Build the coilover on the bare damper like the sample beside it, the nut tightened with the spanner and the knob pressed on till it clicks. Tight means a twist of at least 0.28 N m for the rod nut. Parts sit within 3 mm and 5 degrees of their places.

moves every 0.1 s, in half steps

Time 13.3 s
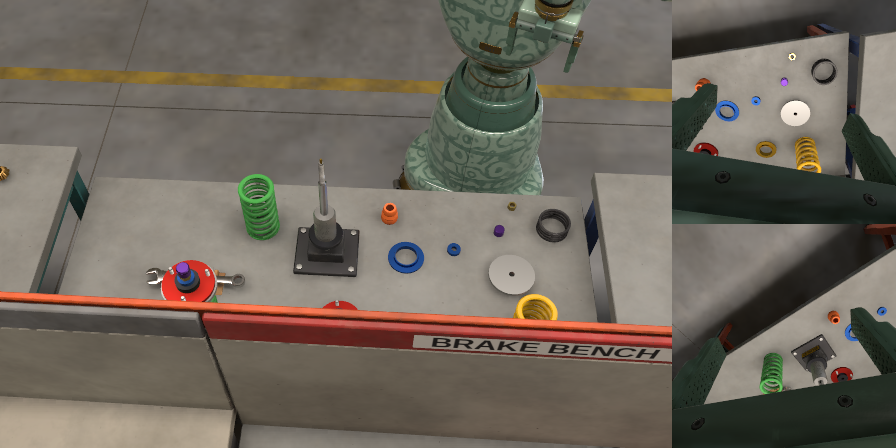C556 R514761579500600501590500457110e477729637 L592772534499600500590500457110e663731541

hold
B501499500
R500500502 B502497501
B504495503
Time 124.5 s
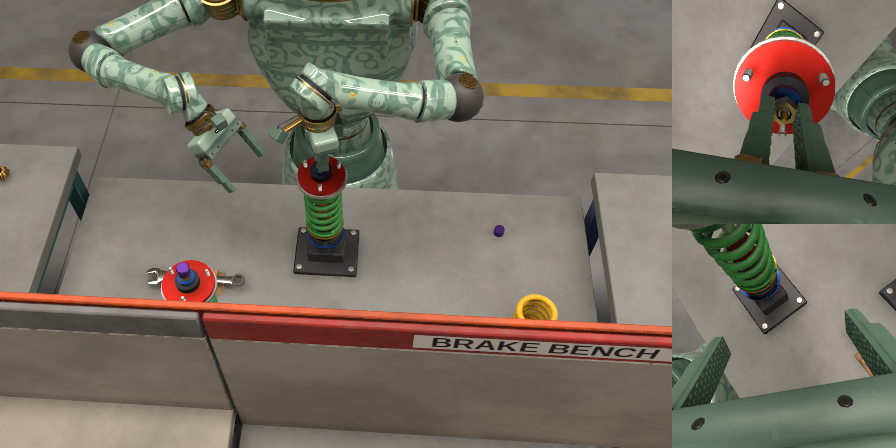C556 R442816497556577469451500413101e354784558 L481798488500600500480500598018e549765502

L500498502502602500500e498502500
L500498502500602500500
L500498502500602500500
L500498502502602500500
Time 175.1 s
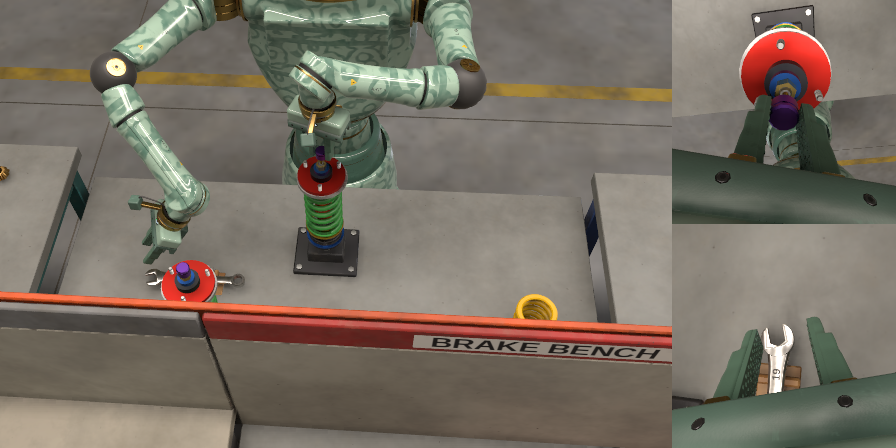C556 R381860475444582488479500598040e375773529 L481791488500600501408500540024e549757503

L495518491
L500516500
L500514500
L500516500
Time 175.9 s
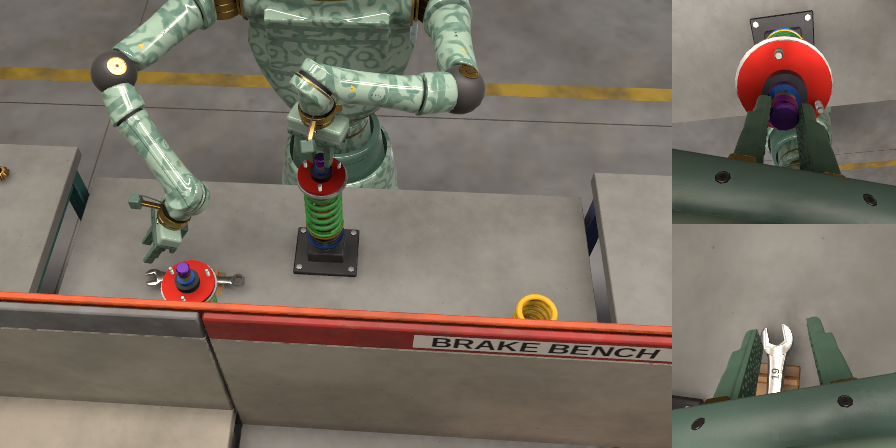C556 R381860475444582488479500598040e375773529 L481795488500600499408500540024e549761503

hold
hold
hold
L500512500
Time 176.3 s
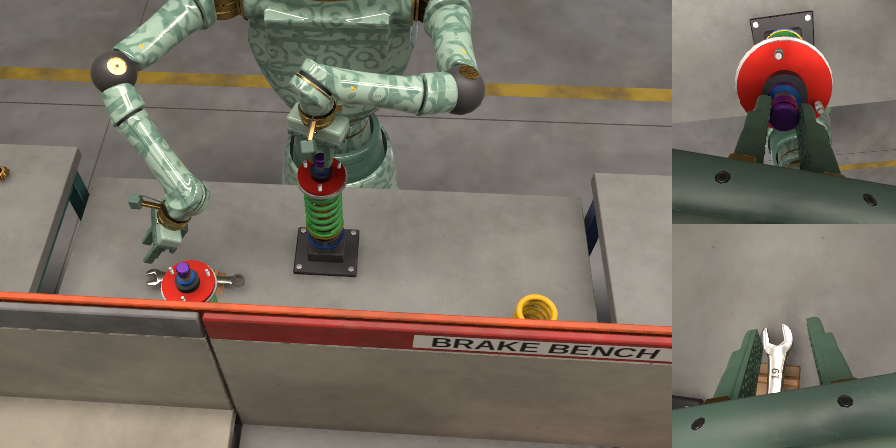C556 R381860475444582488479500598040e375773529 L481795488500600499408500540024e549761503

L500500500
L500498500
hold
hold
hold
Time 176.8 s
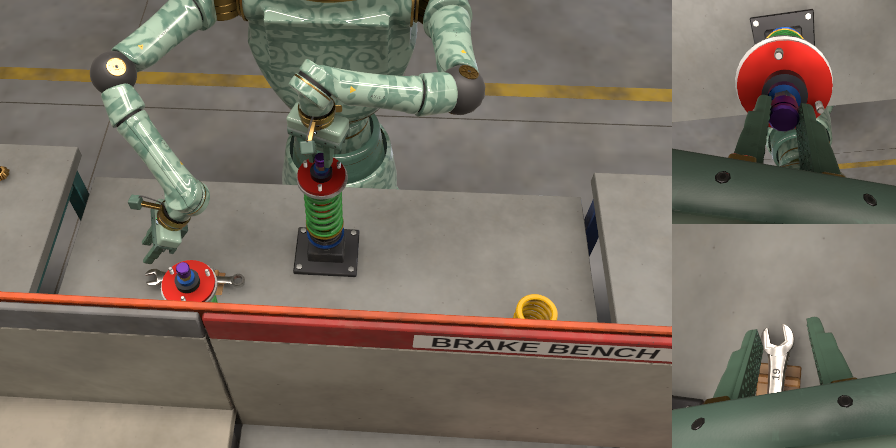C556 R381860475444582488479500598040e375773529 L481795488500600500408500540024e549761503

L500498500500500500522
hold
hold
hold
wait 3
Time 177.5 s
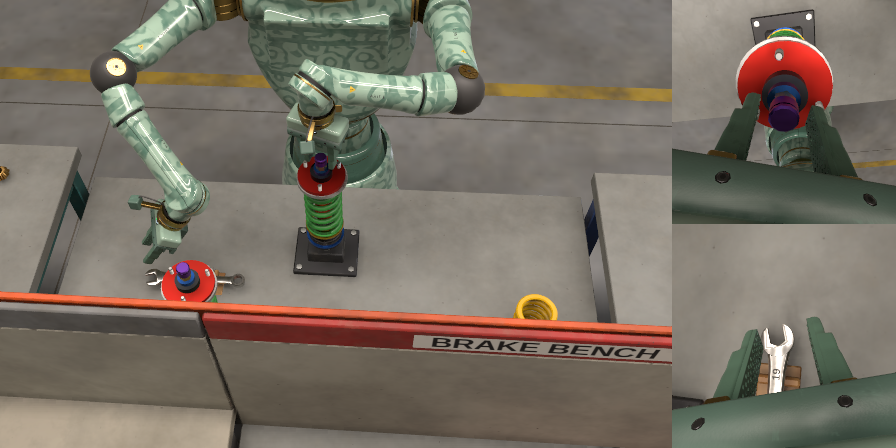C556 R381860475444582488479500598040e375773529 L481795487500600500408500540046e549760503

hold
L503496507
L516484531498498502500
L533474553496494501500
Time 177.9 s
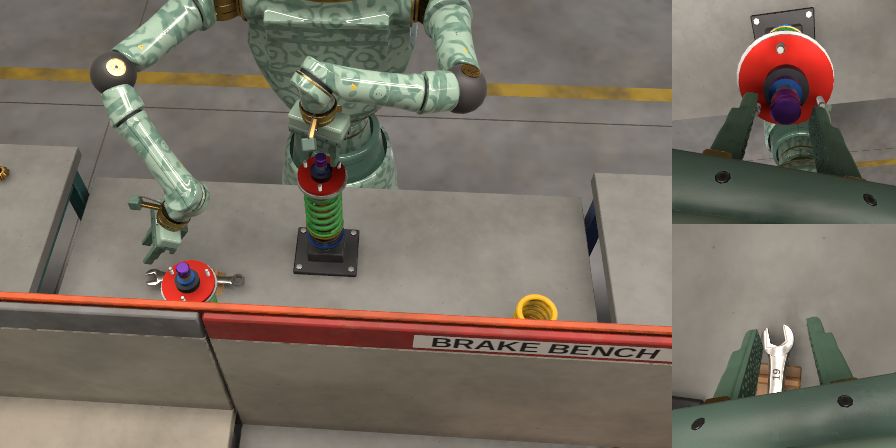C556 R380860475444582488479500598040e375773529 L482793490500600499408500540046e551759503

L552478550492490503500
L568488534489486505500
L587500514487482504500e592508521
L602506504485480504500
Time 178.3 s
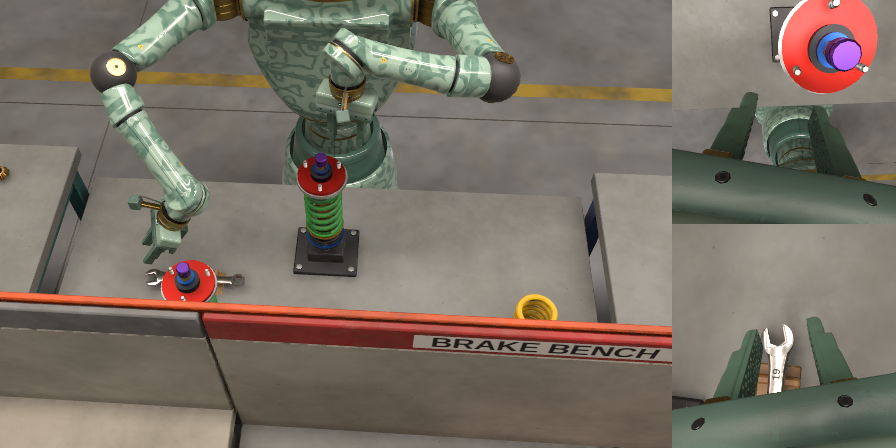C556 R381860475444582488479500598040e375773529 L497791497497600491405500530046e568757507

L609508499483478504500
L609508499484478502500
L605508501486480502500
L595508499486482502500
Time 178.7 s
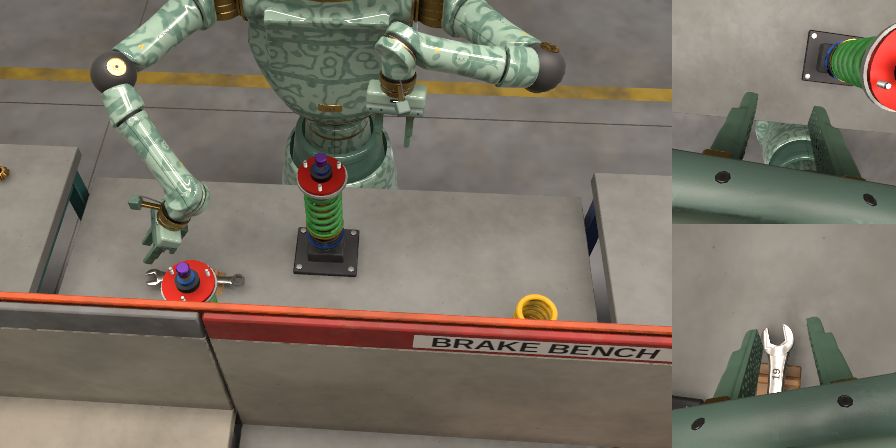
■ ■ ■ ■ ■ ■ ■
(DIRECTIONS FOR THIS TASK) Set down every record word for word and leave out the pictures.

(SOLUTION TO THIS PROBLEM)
Build the coilover on the bare damper like the sample beside it, the nut tightened with the spanner and the knob pressed on till it clicks. Tight means a twist of at least 0.28 N m for the rod nut. Parts sit within 3 mm and 5 degrees of their places.

moves every 0.1 s, in half steps

Time 13.3 s
C556 R514761579500600501590500457110e477729637 L592772534499600500590500457110e663731541

hold
B501499500
R500500502 B502497501
B504495503
Time 124.5 s
C556 R442816497556577469451500413101e354784558 L481798488500600500480500598018e549765502

L500498502502602500500e498502500
L500498502500602500500
L500498502500602500500
L500498502502602500500
Time 175.1 s
C556 R381860475444582488479500598040e375773529 L481791488500600501408500540024e549757503

L495518491
L500516500
L500514500
L500516500
Time 175.9 s
C556 R381860475444582488479500598040e375773529 L481795488500600499408500540024e549761503

hold
hold
hold
L500512500
Time 176.3 s
C556 R381860475444582488479500598040e375773529 L481795488500600499408500540024e549761503

L500500500
L500498500
hold
hold
hold
Time 176.8 s
C556 R381860475444582488479500598040e375773529 L481795488500600500408500540024e549761503

L500498500500500500522
hold
hold
hold
wait 3
Time 177.5 s
C556 R381860475444582488479500598040e375773529 L481795487500600500408500540046e549760503

hold
L503496507
L516484531498498502500
L533474553496494501500
Time 177.9 s
C556 R380860475444582488479500598040e375773529 L482793490500600499408500540046e551759503

L552478550492490503500
L568488534489486505500
L587500514487482504500e592508521
L602506504485480504500
Time 178.3 s
C556 R381860475444582488479500598040e375773529 L497791497497600491405500530046e568757507

L609508499483478504500
L609508499484478502500
L605508501486480502500
L595508499486482502500
Time 178.7 s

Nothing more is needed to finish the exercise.